In class, the students were in an uproar—apparently they all spent hours trying to solve this problem, had tried CVC4 unsuccessfully, just as I had — and none of them could come up with a proof or counter-model. They were really curious about the answer. I had to admit I didn’t know! — and went on with the lecture — about Alloy.

Somewhere near the end of the lecture it struck me we might use Alloy to answer that question. With 5 minutes to go, I whipped up the following Alloy model:

abstract sig Bool {}
one sig T, F extends Bool {}

sig U {
f : U -> U,      -- function from UxU to U
P : U -> Bool    -- function from UxU to Bool ("predicate")
}

one sig c in U {}

fact {
all x,y : U | one f[x,y]
all x,y : U | one P[x,y]
all x,y : U | P[f[x,y],f[y,x]]=T
all x : U | some y : U | P[f[x,y],c]=T
}

assert query {
some x : U | P[f[x,c],c]=T
}

check query for 3


I’m constantly surprised by the flexibility of the Alloy language. It has been used to represent such a wide variety of domains. Once you get the hang of it, it is quite easy to use. Like CVC4, the checking/solving part is fully automatic. Unlike CVC4, Alloy can’t really prove things — for example, it cannot prove that the query above is valid. Instead, the user specifies a bounded scope, which in this case means placing an upper bound on the size of the domain U. With bounded scope, the validity problem becomes decidable: assuming you don’t run out of memory (or patience), Alloy can tell whether or not there exists a model within the scope satisfying the specified properties, and in the case where such a model does exist, it will show you one (or all) of them. The magic works by converting the problem to a boolean satisfiability (SAT) problem, which is passed off to a standard SAT solver; if the SAT solver reports the formula is satisfiable, Alloy translates the solution back to an instance of your Alloy model.

Here is a really interesting recent application of Alloy: Pamela Zave of AT&T Labs used Alloy to investigate the Chord protocol, a widely-used distributed hash-table algorithm. Published papers about chord specify the algorithm carefully and “prove” (in the traditional informal sense) it satisfies several properties. Using Alloy, Dr. Zave discovered that none of those properties actually holds. She also showed how to fix Chord to make it correct. If you happen to be in Delaware on Friday, Nov. 6, 2015 come to the SIG-SYS seminar (12:15 PM, Smith Hall, Room 101), where Dr. Zave will be talking about this work.

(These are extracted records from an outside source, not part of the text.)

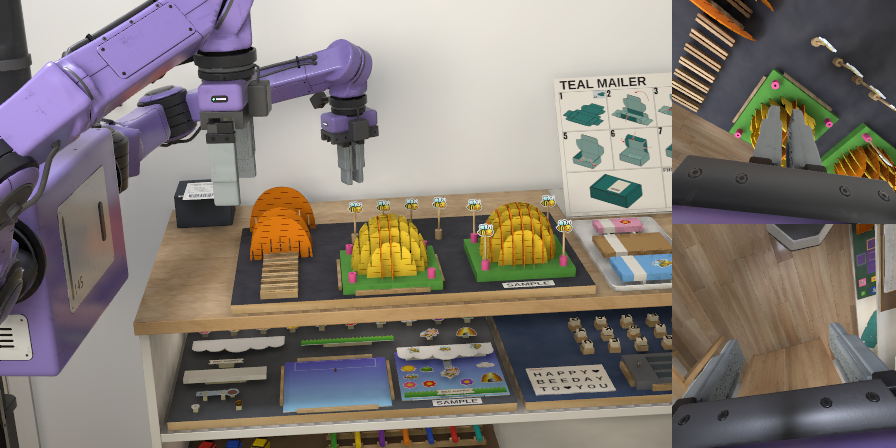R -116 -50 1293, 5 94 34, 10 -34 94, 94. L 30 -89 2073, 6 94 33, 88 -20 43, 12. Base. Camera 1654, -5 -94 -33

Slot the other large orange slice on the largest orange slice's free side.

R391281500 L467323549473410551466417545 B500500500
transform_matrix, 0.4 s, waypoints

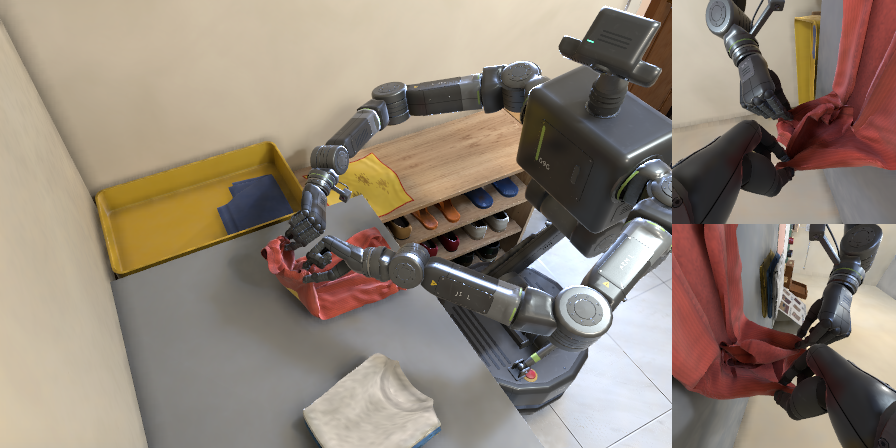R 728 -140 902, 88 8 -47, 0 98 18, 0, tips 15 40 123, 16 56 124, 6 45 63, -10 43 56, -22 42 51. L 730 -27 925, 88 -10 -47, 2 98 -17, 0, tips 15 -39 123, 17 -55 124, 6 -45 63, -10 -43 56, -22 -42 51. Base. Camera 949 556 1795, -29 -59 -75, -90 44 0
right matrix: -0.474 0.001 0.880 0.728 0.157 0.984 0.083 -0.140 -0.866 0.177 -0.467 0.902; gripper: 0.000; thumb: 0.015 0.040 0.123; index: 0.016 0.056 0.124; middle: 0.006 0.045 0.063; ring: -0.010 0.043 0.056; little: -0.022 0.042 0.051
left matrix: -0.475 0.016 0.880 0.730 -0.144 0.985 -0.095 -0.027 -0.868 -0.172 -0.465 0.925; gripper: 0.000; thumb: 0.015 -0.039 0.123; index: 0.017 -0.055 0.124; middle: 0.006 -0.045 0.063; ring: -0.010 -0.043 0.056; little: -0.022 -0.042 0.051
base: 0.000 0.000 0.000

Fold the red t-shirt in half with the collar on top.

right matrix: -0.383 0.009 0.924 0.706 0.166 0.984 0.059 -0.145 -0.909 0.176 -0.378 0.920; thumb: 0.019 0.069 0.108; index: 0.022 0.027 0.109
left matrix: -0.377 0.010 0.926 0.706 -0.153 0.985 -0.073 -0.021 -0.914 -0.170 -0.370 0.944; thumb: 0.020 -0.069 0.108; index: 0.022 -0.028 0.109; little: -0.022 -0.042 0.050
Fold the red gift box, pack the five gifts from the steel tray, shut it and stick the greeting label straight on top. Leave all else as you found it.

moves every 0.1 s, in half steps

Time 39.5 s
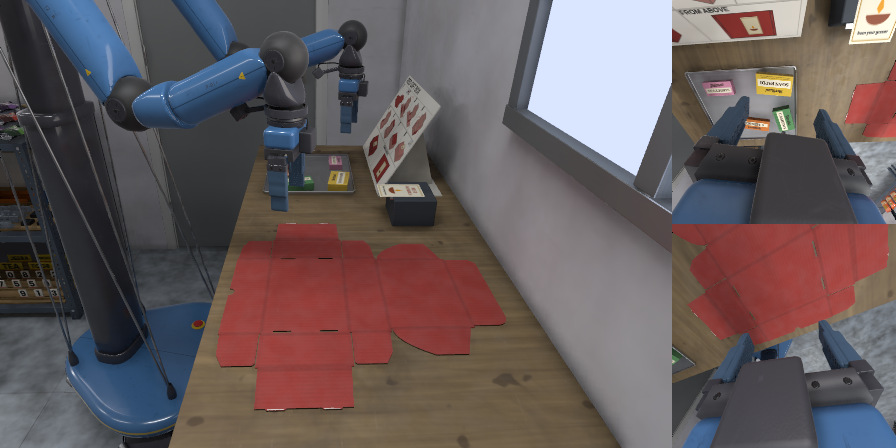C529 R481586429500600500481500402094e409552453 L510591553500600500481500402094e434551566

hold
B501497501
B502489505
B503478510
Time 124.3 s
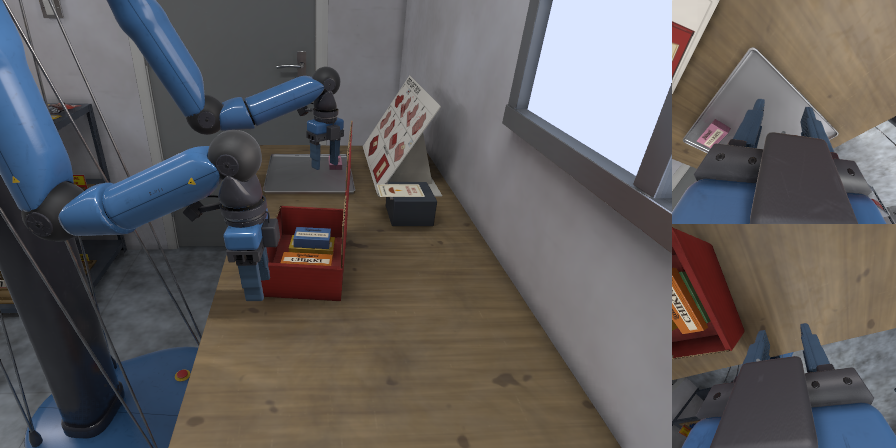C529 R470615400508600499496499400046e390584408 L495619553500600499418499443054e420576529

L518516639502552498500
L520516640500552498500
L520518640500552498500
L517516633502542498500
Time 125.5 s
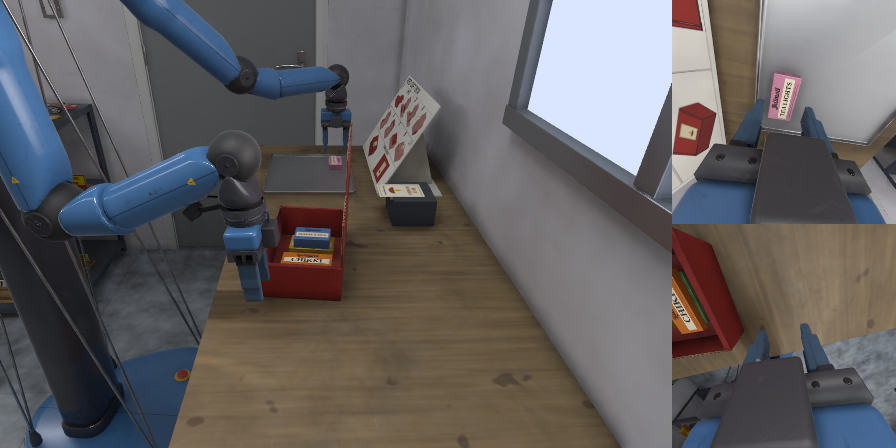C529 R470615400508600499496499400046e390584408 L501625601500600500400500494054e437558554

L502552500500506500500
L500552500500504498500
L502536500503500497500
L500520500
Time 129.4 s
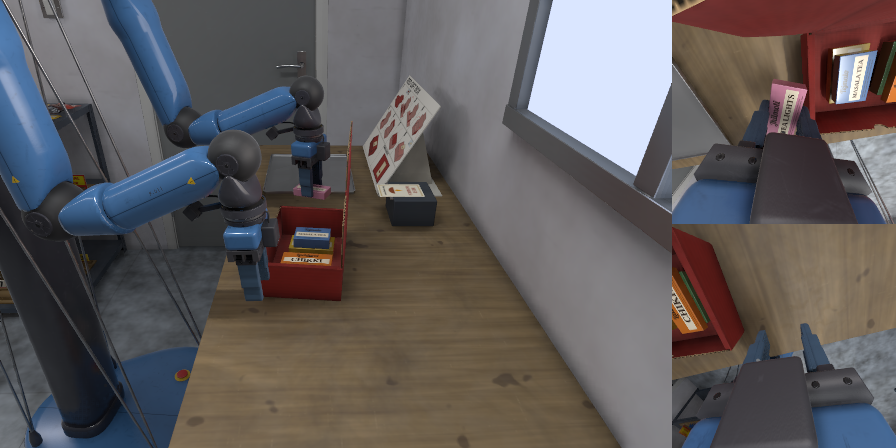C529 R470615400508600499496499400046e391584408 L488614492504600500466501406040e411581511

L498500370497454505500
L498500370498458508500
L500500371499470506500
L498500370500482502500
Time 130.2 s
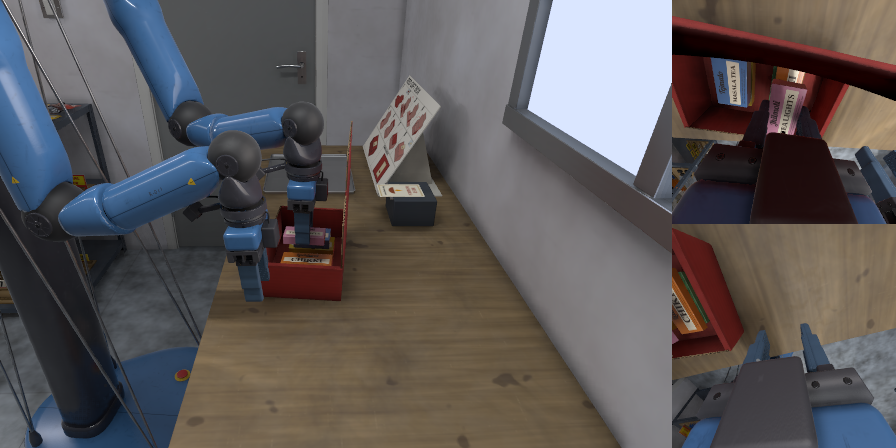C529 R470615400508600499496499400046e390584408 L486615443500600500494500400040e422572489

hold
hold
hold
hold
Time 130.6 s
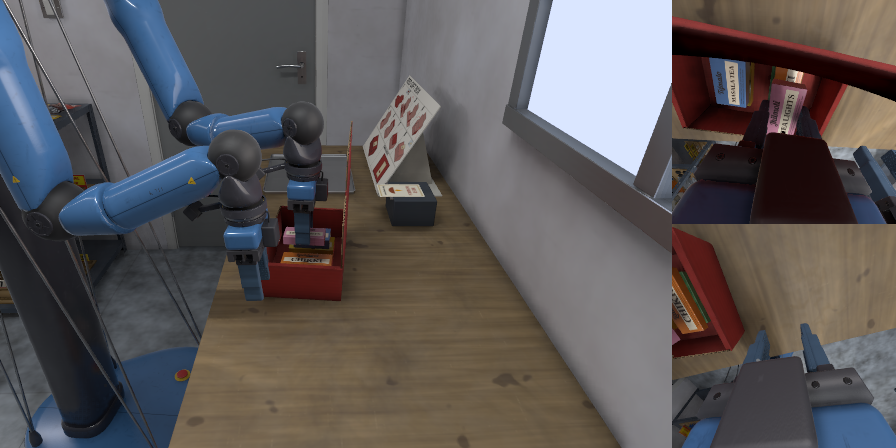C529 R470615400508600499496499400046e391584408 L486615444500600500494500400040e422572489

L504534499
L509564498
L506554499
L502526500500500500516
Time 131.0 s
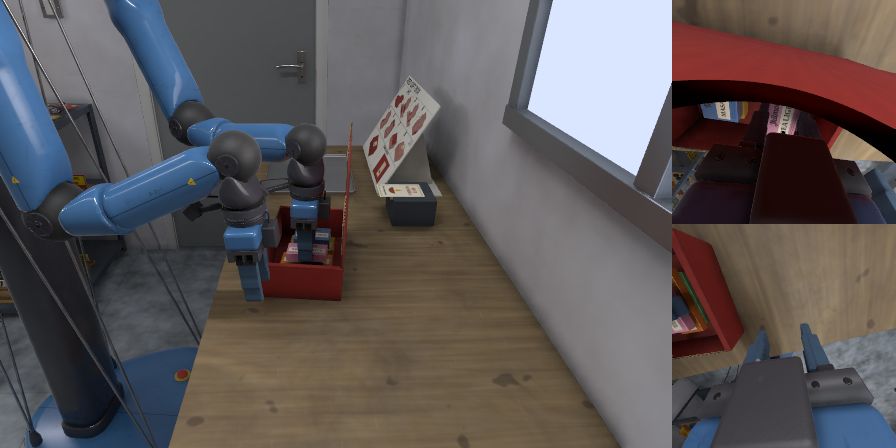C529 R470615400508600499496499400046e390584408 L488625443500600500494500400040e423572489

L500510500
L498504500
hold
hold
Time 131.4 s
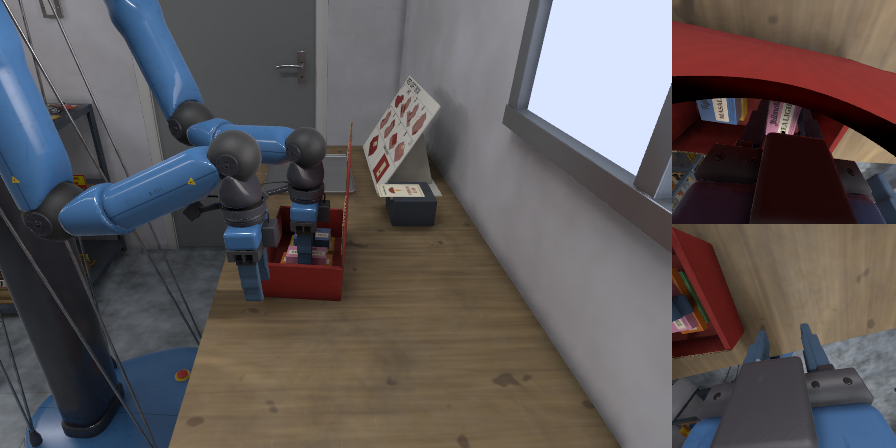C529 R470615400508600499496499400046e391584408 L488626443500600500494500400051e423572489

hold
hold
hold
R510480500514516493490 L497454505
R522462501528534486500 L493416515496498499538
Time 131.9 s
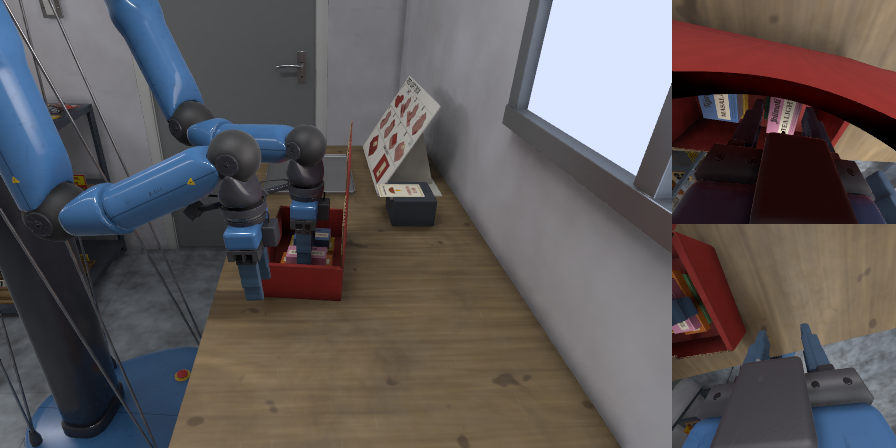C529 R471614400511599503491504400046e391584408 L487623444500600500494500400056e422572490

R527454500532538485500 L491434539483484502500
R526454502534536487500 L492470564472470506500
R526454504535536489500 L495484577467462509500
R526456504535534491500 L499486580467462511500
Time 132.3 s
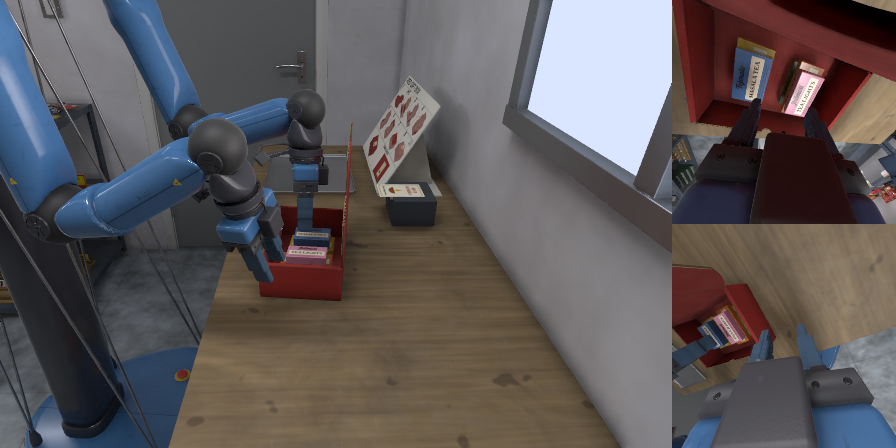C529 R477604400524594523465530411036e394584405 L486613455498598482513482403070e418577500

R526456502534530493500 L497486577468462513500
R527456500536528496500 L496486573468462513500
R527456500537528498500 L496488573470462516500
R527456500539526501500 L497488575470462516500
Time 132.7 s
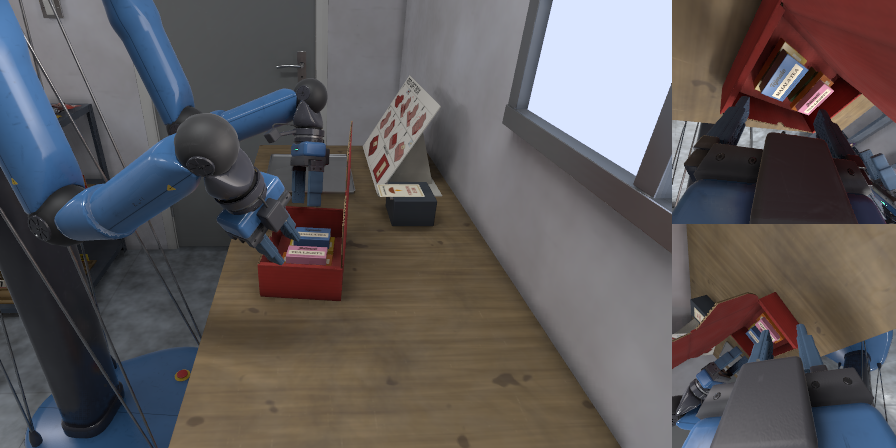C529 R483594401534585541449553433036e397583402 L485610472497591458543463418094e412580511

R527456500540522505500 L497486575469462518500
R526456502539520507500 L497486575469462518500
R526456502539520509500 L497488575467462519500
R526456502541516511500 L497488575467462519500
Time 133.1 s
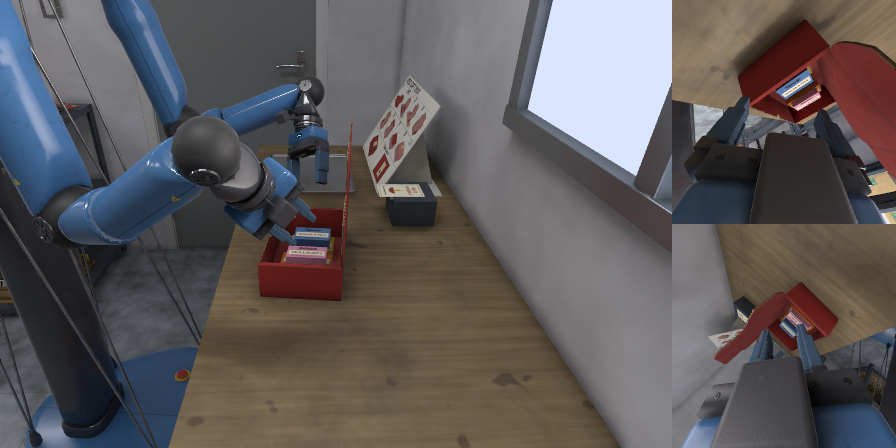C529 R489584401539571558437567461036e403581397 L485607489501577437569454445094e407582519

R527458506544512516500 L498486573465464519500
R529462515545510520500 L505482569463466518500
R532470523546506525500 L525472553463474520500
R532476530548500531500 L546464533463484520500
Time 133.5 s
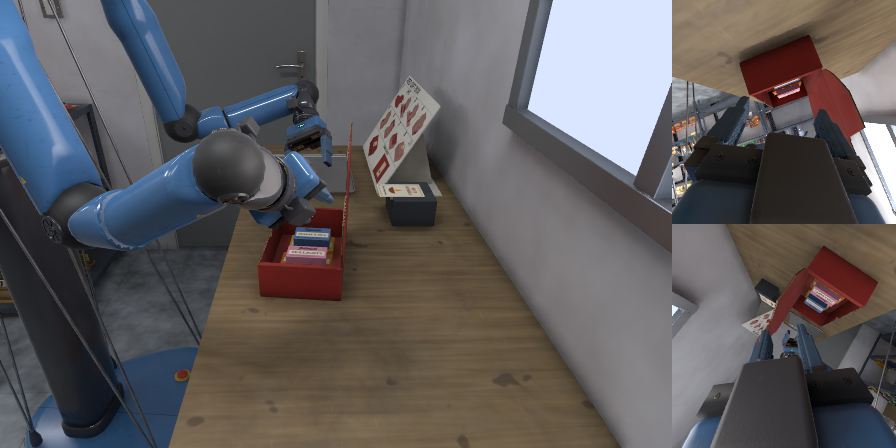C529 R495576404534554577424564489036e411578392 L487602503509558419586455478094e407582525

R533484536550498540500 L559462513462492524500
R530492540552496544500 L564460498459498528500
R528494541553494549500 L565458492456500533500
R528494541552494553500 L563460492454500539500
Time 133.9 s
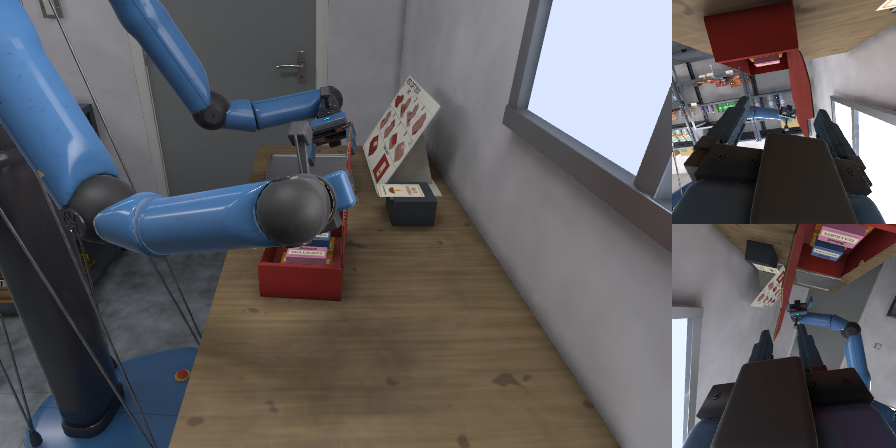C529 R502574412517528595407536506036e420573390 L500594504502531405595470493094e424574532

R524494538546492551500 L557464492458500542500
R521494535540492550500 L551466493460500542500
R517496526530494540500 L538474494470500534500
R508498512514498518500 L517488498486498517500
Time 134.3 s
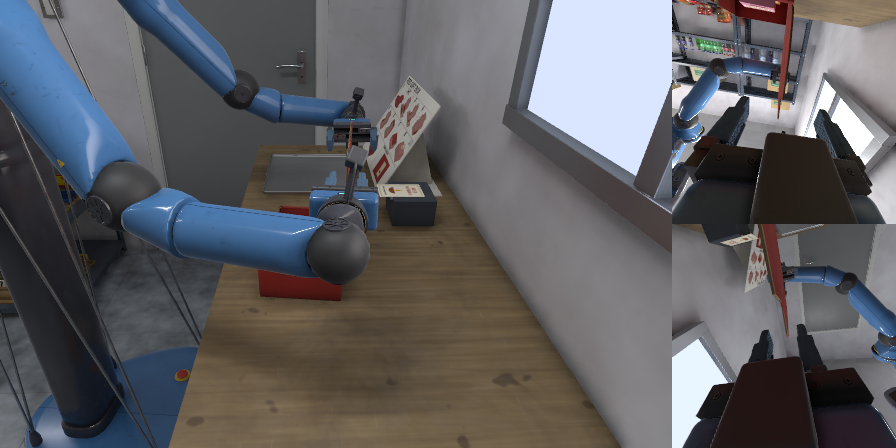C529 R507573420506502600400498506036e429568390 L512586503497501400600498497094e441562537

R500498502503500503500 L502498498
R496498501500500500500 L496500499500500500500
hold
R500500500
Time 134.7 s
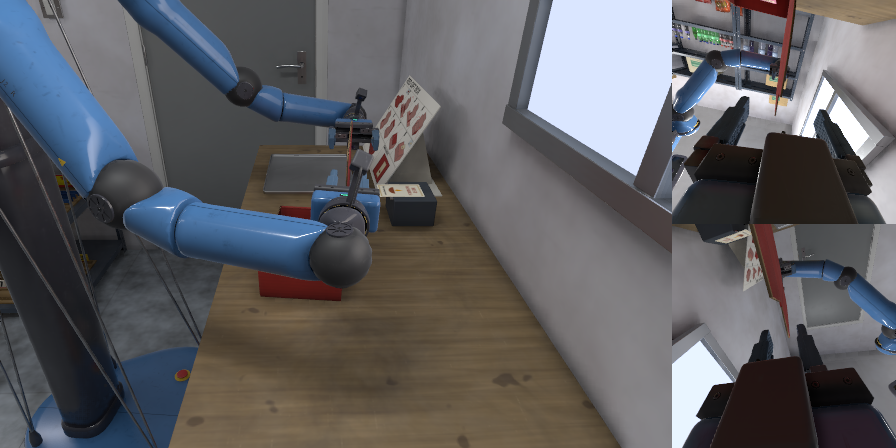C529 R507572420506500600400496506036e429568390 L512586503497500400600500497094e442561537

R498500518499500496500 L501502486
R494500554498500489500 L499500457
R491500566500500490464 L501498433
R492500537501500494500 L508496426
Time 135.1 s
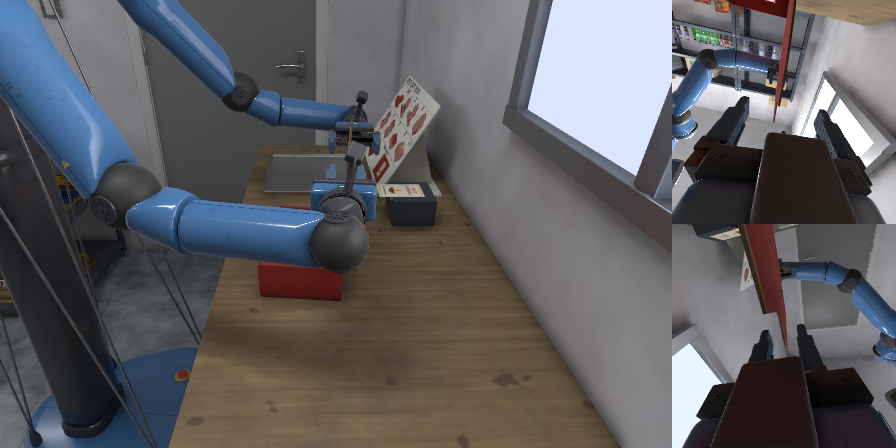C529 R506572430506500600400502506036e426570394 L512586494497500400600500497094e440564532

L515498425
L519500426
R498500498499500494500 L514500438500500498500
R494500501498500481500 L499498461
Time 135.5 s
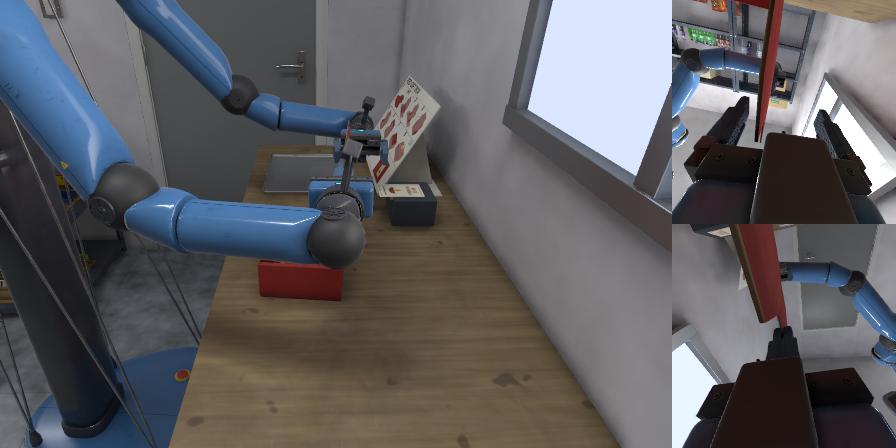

Back to the FOL assignment: Alloy found a counter-model with U of size 3 (but not less than 3). It took less then two tenths of a second. Here it is: $U=\{0,1,2\}$, $c=2$, and

$\begin{array}{cccc} x & y & f(x,y) & P(x,y) \\ \hline 0 & 0 & 1 & \textbf{T} \\ 0 & 1 & 0 & \textbf{T} \\ 0 & 2 & 1 & \textbf{T} \\ 1 & 0 & 1 & \textbf{T} \\ 1 & 1 & 2 & \textbf{T} \\ 1 & 2 & 1 & \textbf{F} \\ 2 & 0 & 0 & \textbf{T} \\ 2 & 1 & 1 & \textbf{T} \\ 2 & 2 & 1 & \textbf{T} \end{array}$

We checked by hand that the context holds and the query doesn’t in this model.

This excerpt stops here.